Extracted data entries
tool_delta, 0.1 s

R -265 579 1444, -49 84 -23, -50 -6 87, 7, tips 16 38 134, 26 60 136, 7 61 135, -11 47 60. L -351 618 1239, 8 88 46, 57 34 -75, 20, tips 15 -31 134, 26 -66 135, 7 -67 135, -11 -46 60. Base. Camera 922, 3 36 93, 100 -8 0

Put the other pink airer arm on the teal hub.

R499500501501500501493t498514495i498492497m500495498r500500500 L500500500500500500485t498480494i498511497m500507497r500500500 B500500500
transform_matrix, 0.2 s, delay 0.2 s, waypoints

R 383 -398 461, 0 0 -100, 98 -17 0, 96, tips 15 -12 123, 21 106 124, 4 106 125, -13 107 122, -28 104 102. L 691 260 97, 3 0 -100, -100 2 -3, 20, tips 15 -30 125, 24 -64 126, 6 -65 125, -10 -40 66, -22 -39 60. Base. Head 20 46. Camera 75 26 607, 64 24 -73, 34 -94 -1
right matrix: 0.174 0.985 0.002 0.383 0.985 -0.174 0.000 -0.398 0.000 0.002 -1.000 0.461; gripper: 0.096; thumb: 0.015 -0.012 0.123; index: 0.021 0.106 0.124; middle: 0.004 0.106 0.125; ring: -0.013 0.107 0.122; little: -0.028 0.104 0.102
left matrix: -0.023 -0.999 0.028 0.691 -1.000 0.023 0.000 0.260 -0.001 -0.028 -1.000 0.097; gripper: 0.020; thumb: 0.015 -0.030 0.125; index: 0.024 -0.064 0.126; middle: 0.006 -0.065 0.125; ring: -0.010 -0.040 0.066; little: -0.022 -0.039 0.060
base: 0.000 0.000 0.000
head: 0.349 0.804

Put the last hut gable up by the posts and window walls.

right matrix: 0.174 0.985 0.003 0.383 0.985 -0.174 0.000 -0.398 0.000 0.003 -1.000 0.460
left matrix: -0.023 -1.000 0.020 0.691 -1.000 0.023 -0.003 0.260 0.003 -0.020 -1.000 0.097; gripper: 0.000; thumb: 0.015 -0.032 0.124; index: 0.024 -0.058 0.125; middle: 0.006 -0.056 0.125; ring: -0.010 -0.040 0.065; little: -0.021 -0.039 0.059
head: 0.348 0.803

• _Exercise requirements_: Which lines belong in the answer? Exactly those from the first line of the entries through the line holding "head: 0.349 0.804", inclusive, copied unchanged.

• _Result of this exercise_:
tool_delta, 0.1 s

R -265 579 1444, -49 84 -23, -50 -6 87, 7, tips 16 38 134, 26 60 136, 7 61 135, -11 47 60. L -351 618 1239, 8 88 46, 57 34 -75, 20, tips 15 -31 134, 26 -66 135, 7 -67 135, -11 -46 60. Base. Camera 922, 3 36 93, 100 -8 0

Put the other pink airer arm on the teal hub.

R499500501501500501493t498514495i498492497m500495498r500500500 L500500500500500500485t498480494i498511497m500507497r500500500 B500500500
transform_matrix, 0.2 s, delay 0.2 s, waypoints

R 383 -398 461, 0 0 -100, 98 -17 0, 96, tips 15 -12 123, 21 106 124, 4 106 125, -13 107 122, -28 104 102. L 691 260 97, 3 0 -100, -100 2 -3, 20, tips 15 -30 125, 24 -64 126, 6 -65 125, -10 -40 66, -22 -39 60. Base. Head 20 46. Camera 75 26 607, 64 24 -73, 34 -94 -1
right matrix: 0.174 0.985 0.002 0.383 0.985 -0.174 0.000 -0.398 0.000 0.002 -1.000 0.461; gripper: 0.096; thumb: 0.015 -0.012 0.123; index: 0.021 0.106 0.124; middle: 0.004 0.106 0.125; ring: -0.013 0.107 0.122; little: -0.028 0.104 0.102
left matrix: -0.023 -0.999 0.028 0.691 -1.000 0.023 0.000 0.260 -0.001 -0.028 -1.000 0.097; gripper: 0.020; thumb: 0.015 -0.030 0.125; index: 0.024 -0.064 0.126; middle: 0.006 -0.065 0.125; ring: -0.010 -0.040 0.066; little: -0.022 -0.039 0.060
base: 0.000 0.000 0.000
head: 0.349 0.804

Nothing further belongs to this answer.